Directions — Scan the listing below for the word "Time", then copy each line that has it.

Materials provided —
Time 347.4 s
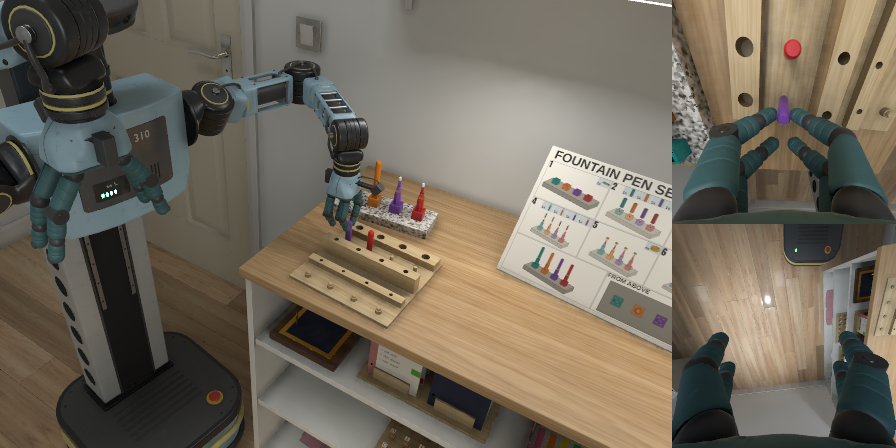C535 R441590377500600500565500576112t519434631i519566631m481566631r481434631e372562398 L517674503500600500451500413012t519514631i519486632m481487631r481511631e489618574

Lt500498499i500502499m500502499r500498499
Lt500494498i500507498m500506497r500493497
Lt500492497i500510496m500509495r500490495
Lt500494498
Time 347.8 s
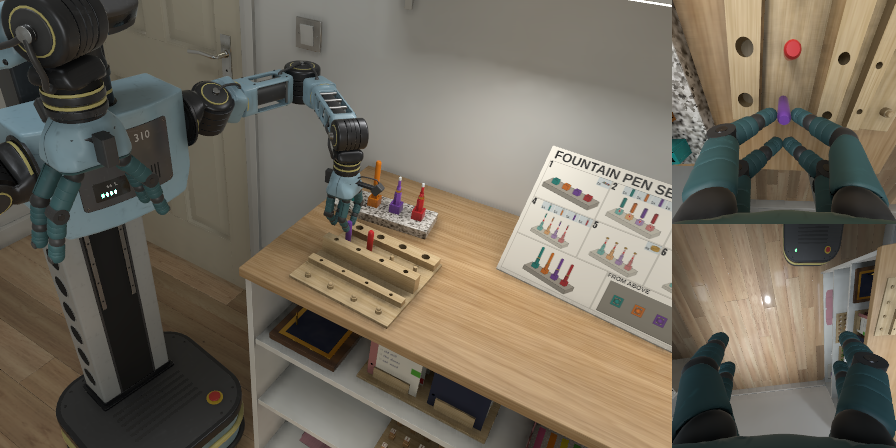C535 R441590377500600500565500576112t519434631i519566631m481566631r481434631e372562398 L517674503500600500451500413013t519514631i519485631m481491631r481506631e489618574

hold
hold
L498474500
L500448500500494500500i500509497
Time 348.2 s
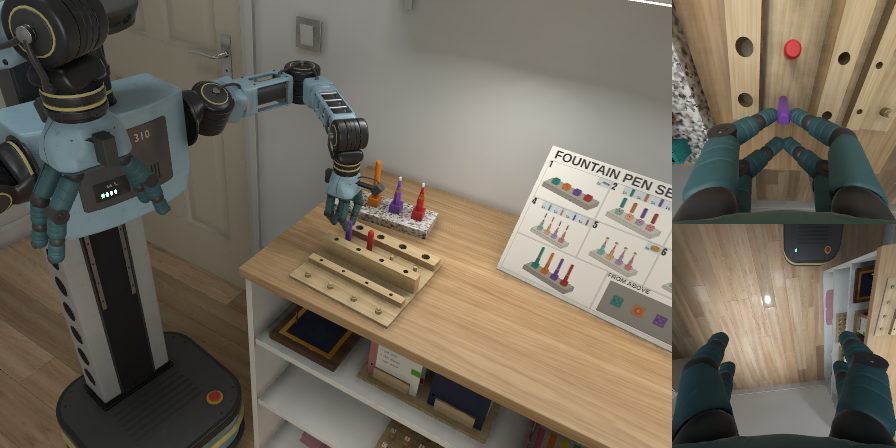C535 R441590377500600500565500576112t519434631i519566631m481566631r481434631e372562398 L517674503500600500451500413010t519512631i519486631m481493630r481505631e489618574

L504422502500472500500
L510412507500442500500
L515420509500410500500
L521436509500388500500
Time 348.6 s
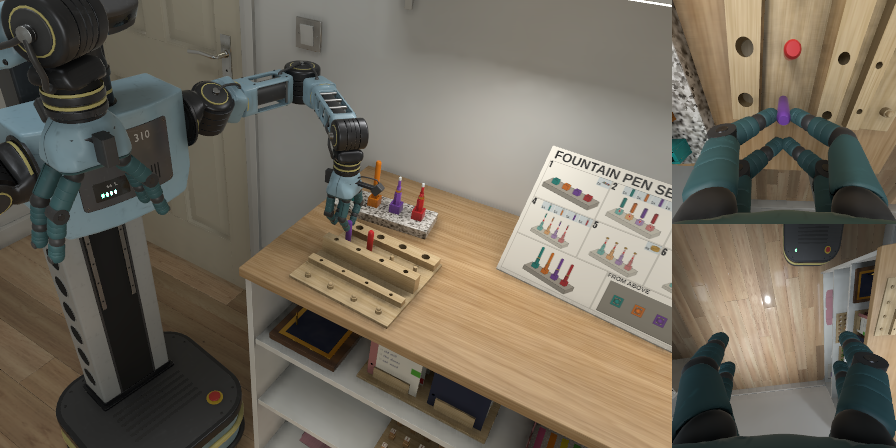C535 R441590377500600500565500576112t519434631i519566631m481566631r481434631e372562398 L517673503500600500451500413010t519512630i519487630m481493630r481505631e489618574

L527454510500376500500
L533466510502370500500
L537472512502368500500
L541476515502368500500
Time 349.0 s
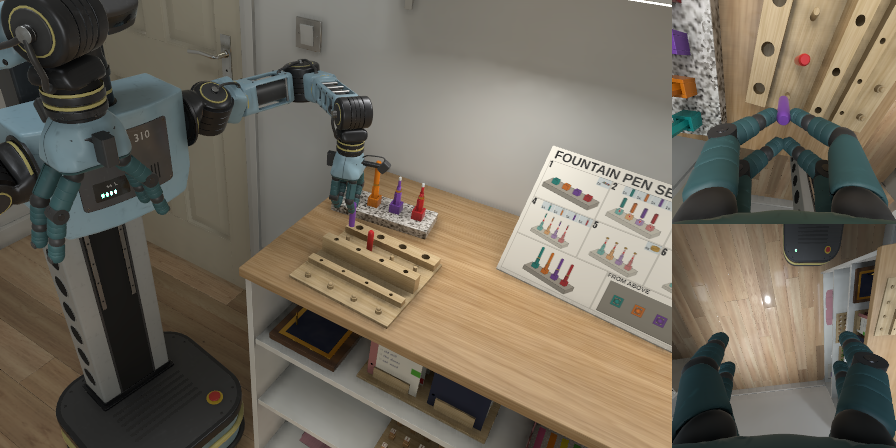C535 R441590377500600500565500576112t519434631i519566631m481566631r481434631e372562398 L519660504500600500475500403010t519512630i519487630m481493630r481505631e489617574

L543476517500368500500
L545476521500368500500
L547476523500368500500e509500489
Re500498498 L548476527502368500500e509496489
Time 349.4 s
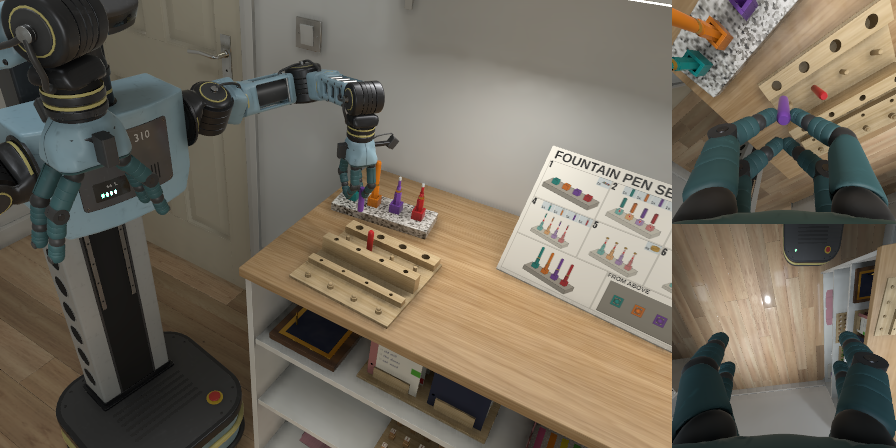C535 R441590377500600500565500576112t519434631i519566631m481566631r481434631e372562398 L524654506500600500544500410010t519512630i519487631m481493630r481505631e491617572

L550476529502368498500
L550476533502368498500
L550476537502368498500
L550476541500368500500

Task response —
Time 347.4 s
Time 347.8 s
Time 348.2 s
Time 348.6 s
Time 349.0 s
Time 349.4 s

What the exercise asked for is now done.